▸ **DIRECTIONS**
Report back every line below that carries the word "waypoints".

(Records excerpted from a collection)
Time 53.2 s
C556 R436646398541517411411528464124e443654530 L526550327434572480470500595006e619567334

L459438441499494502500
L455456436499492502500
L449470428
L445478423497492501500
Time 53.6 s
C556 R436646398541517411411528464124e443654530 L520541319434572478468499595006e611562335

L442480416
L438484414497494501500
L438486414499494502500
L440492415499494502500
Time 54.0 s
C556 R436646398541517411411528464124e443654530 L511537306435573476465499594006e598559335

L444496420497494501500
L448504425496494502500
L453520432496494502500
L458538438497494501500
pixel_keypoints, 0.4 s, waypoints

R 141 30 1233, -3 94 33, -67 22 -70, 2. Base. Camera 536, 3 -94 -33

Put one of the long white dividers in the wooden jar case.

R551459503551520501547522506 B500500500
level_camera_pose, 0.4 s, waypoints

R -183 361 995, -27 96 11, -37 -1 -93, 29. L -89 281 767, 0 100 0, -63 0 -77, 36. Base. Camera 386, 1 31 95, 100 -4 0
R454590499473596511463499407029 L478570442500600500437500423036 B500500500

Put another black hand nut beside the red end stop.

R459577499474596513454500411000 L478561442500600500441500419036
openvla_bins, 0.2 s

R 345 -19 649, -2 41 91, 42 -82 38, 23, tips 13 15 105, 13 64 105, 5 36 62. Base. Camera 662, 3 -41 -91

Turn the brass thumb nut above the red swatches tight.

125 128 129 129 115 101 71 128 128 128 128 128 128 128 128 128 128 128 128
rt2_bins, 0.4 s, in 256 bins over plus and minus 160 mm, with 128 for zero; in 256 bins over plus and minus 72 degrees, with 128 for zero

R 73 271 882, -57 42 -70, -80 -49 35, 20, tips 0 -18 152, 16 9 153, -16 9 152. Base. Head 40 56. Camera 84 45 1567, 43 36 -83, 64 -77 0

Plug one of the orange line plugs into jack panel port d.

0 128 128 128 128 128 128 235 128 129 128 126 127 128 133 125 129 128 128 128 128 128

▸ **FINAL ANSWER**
pixel_keypoints, 0.4 s, waypoints
level_camera_pose, 0.4 s, waypoints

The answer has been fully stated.